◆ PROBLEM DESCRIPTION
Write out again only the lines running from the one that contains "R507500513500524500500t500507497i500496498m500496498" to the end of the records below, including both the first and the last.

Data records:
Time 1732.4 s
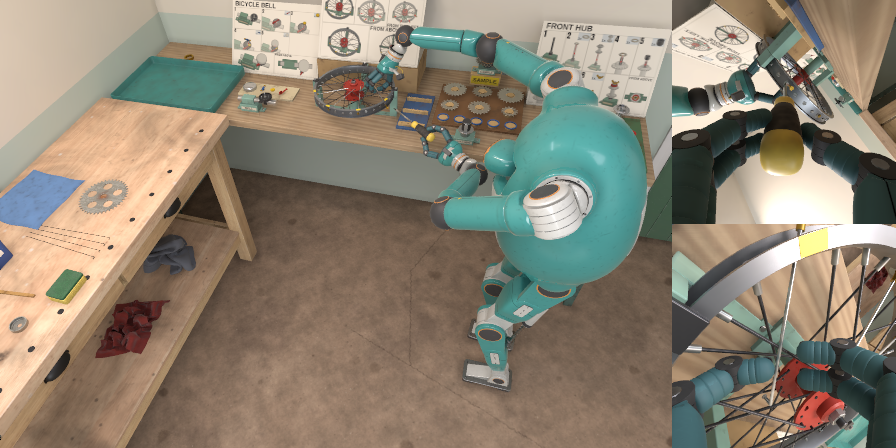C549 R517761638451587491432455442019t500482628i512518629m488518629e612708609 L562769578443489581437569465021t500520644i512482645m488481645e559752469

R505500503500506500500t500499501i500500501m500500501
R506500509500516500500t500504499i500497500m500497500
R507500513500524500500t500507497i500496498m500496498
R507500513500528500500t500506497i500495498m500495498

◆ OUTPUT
R507500513500524500500t500507497i500496498m500496498
R507500513500528500500t500506497i500495498m500495498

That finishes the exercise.